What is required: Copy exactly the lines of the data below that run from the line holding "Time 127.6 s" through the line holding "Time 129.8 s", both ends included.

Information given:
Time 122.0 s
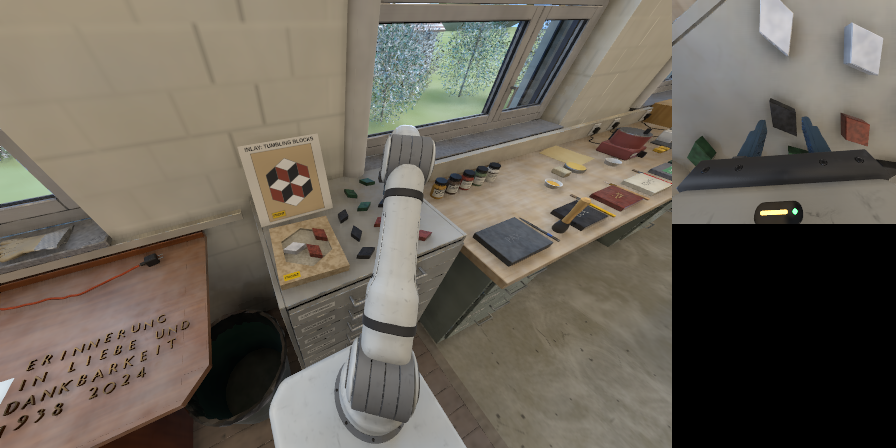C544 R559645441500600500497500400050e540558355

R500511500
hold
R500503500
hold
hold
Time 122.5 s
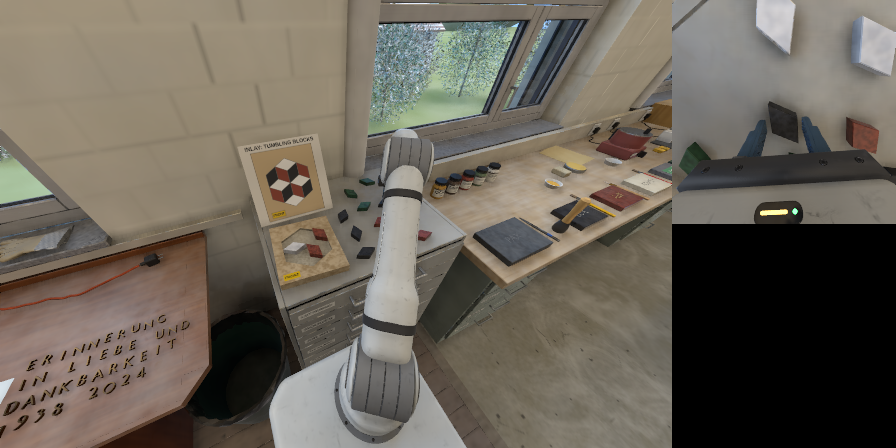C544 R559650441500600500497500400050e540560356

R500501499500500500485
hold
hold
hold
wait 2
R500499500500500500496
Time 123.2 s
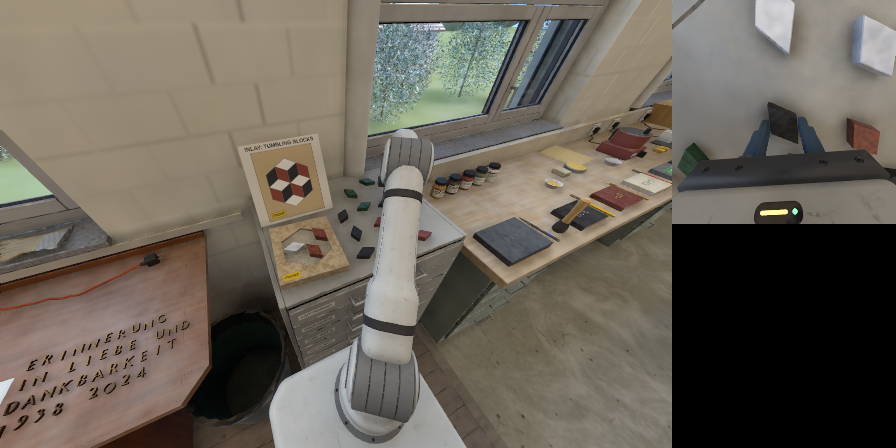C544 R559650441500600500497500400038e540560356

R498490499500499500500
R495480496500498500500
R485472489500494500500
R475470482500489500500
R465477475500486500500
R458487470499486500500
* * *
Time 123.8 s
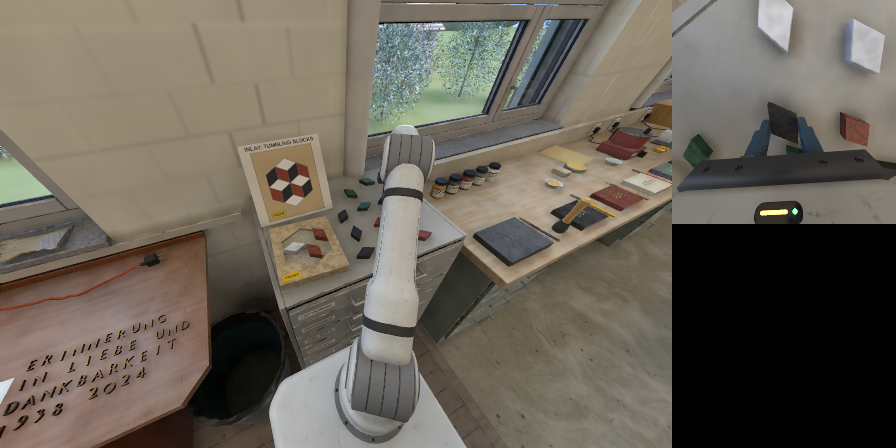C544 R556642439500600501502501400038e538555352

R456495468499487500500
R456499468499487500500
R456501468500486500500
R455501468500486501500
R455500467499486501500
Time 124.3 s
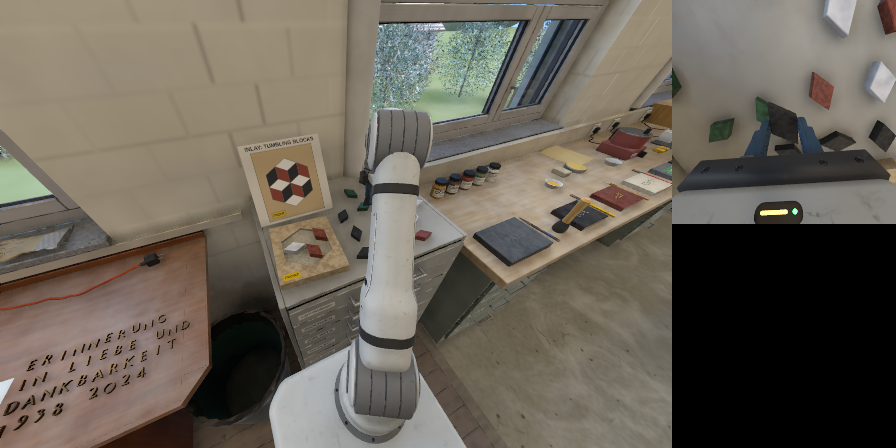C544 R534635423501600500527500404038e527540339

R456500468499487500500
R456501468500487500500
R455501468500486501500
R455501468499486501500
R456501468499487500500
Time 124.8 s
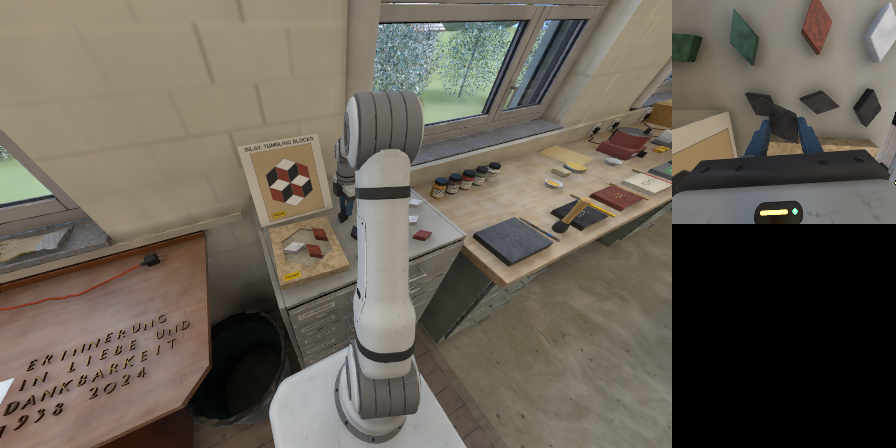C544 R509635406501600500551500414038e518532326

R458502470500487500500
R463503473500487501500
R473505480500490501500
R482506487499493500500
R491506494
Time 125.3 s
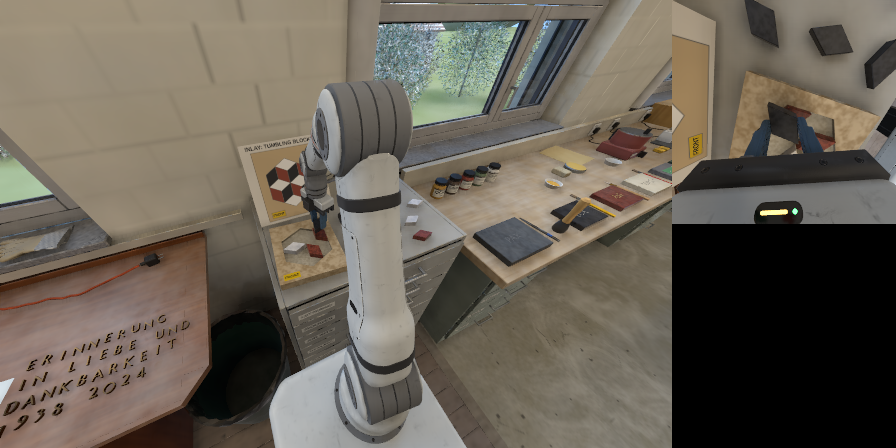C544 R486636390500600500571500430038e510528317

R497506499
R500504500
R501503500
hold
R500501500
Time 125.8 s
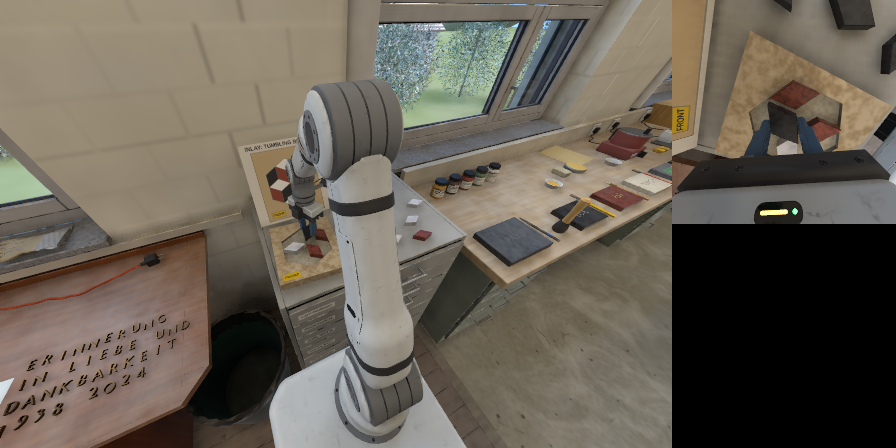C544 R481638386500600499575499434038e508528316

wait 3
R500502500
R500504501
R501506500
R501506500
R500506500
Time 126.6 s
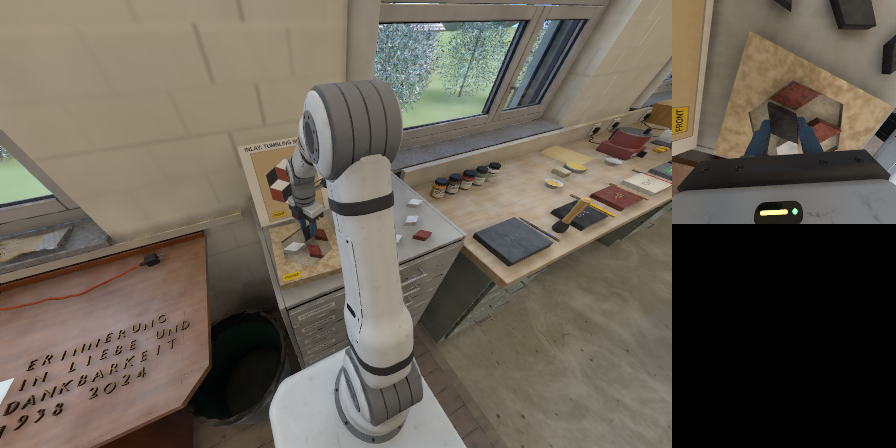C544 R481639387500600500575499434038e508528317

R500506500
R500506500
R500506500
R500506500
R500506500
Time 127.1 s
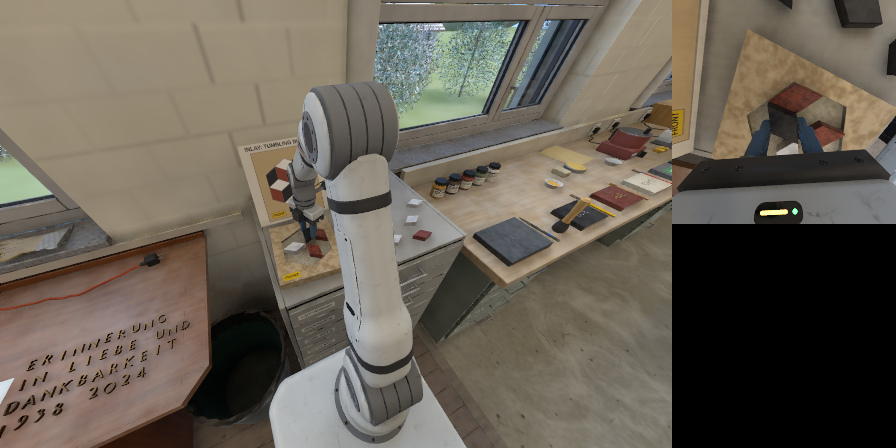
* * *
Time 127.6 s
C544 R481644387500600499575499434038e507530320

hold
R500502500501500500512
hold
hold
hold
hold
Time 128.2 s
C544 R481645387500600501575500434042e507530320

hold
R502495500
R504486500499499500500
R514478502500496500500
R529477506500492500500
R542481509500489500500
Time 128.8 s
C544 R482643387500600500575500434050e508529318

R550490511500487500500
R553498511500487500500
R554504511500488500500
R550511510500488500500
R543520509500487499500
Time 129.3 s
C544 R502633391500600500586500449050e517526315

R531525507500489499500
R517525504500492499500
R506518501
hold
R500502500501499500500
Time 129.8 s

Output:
Time 127.6 s
C544 R481644387500600499575499434038e507530320

hold
R500502500501500500512
hold
hold
hold
hold
Time 128.2 s
C544 R481645387500600501575500434042e507530320

hold
R502495500
R504486500499499500500
R514478502500496500500
R529477506500492500500
R542481509500489500500
Time 128.8 s
C544 R482643387500600500575500434050e508529318

R550490511500487500500
R553498511500487500500
R554504511500488500500
R550511510500488500500
R543520509500487499500
Time 129.3 s
C544 R502633391500600500586500449050e517526315

R531525507500489499500
R517525504500492499500
R506518501
hold
R500502500501499500500
Time 129.8 s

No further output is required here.